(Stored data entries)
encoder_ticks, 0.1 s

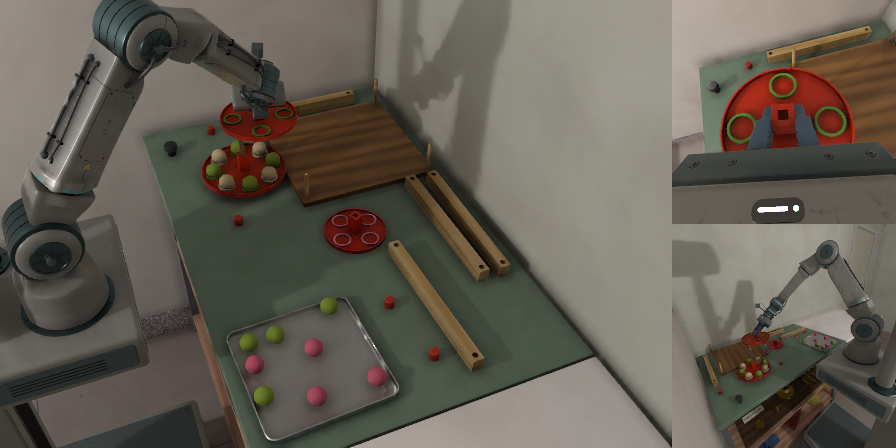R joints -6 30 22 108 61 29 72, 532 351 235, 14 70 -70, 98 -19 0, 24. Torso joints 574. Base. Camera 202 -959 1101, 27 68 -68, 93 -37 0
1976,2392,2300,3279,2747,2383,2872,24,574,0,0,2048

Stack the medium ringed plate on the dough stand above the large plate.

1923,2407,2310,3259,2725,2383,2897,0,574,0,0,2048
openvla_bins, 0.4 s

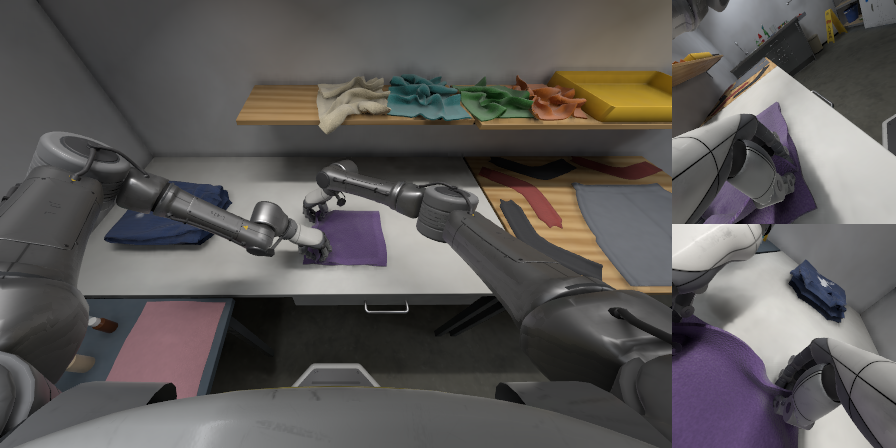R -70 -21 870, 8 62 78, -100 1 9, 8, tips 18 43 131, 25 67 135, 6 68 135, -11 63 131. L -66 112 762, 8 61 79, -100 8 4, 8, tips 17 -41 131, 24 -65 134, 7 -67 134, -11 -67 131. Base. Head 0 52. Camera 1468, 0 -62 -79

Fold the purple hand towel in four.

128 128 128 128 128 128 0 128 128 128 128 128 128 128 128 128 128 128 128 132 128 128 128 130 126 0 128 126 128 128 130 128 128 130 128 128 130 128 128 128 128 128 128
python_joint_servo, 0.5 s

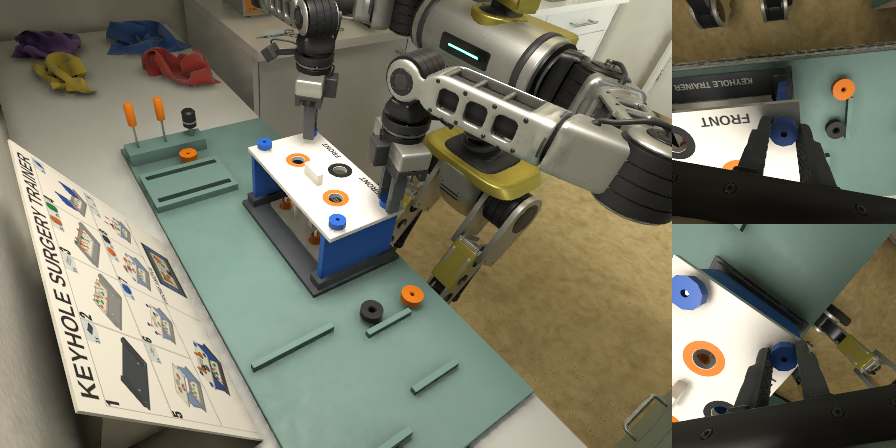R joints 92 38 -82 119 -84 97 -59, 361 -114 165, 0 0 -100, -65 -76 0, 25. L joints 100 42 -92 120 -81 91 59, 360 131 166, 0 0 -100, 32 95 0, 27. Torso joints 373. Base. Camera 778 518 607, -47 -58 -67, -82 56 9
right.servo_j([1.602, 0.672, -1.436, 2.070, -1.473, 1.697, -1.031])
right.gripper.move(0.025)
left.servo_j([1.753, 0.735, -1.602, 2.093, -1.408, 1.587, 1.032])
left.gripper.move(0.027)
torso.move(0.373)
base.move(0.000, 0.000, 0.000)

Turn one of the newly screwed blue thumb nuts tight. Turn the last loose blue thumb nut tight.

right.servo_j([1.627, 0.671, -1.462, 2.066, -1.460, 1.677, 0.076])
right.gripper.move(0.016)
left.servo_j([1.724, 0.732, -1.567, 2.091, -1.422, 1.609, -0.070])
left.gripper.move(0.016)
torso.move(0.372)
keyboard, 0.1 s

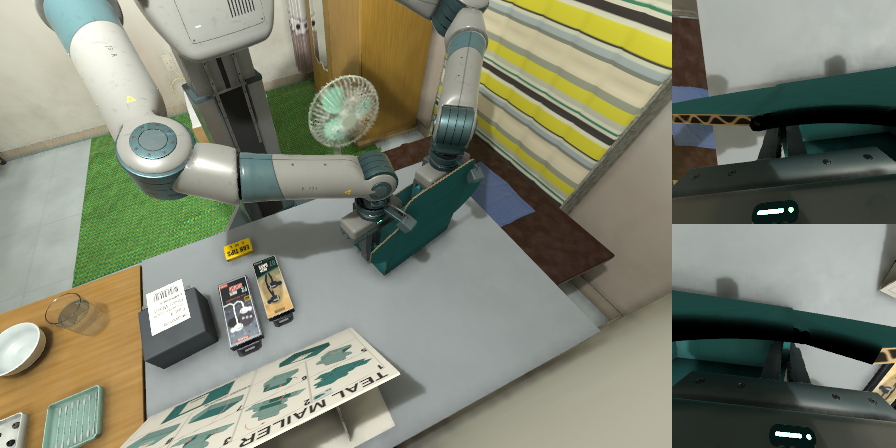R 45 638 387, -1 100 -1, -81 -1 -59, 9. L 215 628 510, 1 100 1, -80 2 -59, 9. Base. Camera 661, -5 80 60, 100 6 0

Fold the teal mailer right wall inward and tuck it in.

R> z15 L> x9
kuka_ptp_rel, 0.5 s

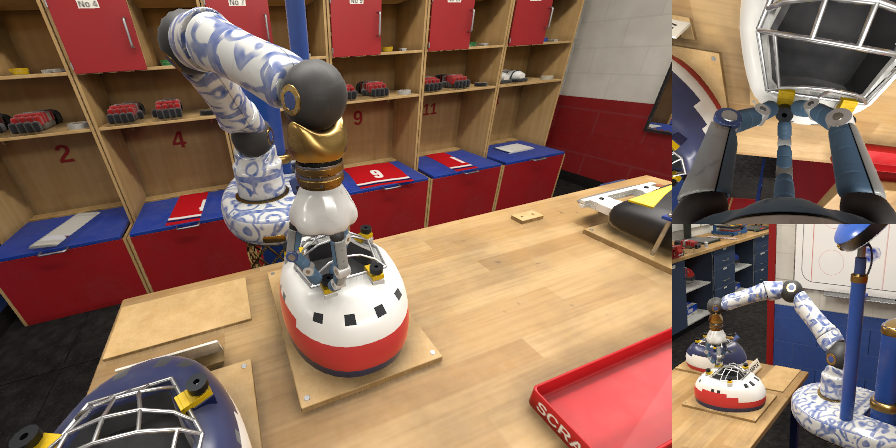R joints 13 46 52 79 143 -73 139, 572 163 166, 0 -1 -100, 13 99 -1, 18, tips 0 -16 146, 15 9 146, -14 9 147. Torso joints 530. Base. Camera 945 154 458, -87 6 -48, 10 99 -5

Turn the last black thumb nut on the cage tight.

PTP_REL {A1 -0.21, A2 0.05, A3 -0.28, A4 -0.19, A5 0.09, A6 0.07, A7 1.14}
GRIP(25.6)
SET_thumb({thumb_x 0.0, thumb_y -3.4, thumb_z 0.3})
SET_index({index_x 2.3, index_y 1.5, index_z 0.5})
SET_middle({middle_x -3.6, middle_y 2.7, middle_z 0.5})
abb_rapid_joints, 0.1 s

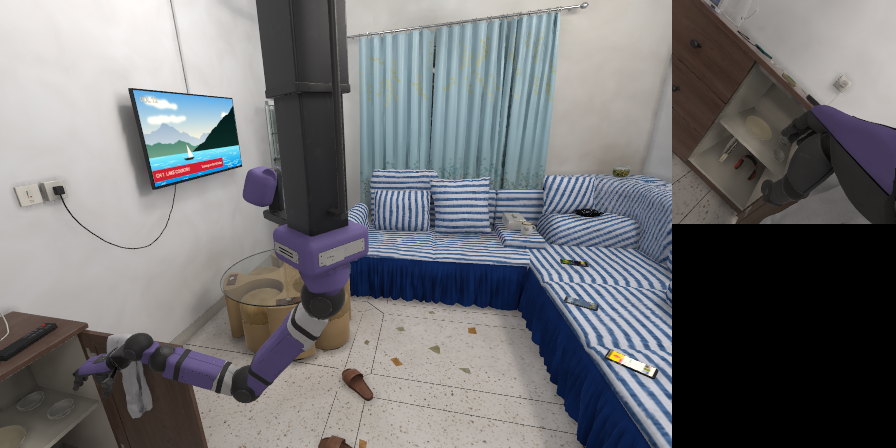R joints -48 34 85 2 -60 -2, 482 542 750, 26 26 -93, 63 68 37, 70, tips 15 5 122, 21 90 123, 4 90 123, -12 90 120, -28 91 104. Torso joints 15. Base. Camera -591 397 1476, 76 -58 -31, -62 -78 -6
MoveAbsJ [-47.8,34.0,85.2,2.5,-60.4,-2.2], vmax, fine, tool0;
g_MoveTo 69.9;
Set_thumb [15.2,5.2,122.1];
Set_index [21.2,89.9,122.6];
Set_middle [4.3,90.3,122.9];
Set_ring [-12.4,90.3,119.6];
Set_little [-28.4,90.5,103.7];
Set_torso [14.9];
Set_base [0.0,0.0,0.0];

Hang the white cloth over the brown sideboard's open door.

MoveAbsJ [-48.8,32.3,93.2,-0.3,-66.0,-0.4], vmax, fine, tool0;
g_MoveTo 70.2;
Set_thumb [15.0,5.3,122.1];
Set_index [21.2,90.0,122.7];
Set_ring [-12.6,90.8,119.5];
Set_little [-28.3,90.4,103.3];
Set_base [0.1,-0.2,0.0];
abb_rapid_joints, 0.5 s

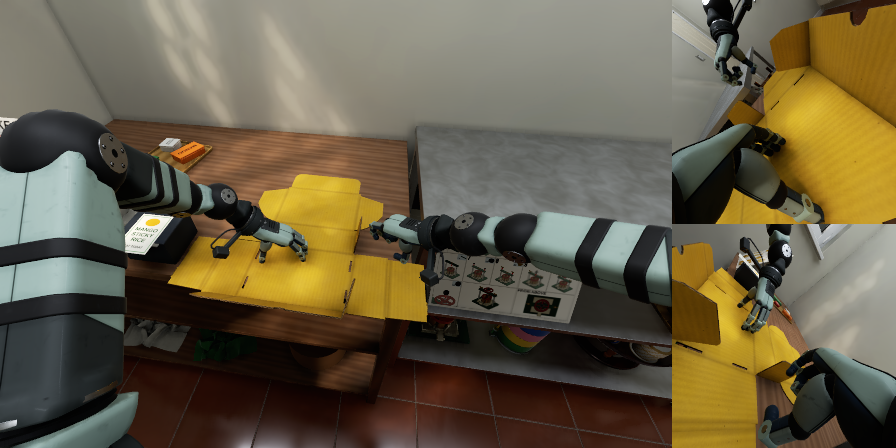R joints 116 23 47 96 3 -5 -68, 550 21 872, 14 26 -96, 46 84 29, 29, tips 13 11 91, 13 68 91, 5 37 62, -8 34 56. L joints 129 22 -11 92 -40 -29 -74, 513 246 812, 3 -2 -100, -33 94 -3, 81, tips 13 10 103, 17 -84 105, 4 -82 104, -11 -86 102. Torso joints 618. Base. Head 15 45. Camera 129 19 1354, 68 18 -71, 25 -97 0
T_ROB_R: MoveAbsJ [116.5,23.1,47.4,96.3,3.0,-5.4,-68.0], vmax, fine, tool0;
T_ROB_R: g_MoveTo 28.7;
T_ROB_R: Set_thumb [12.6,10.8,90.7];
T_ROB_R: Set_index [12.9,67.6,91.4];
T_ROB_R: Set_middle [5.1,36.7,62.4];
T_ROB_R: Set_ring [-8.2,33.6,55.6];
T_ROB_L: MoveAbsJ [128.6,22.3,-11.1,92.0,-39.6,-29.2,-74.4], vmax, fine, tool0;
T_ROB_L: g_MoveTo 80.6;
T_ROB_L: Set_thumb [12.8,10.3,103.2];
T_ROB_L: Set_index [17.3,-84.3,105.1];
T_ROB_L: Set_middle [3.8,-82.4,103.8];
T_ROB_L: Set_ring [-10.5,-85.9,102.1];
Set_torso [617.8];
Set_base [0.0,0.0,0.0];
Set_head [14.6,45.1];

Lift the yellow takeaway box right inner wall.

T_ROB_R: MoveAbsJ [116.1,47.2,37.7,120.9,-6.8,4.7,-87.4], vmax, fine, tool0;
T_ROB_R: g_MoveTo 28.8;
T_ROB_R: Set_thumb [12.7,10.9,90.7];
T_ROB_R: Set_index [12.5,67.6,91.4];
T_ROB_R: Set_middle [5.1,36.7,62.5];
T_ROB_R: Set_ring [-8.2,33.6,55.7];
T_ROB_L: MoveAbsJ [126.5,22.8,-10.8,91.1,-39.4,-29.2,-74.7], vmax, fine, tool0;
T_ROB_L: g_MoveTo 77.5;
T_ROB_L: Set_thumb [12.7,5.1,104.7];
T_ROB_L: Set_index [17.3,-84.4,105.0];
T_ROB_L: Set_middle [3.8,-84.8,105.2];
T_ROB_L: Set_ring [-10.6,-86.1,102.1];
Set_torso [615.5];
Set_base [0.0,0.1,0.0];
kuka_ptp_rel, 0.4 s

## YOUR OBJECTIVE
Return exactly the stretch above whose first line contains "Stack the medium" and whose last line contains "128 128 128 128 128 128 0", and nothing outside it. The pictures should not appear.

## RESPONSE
Stack the medium ringed plate on the dough stand above the large plate.

1923,2407,2310,3259,2725,2383,2897,0,574,0,0,2048
openvla_bins, 0.4 s

R -70 -21 870, 8 62 78, -100 1 9, 8, tips 18 43 131, 25 67 135, 6 68 135, -11 63 131. L -66 112 762, 8 61 79, -100 8 4, 8, tips 17 -41 131, 24 -65 134, 7 -67 134, -11 -67 131. Base. Head 0 52. Camera 1468, 0 -62 -79

Fold the purple hand towel in four.

128 128 128 128 128 128 0 128 128 128 128 128 128 128 128 128 128 128 128 132 128 128 128 130 126 0 128 126 128 128 130 128 128 130 128 128 130 128 128 128 128 128 128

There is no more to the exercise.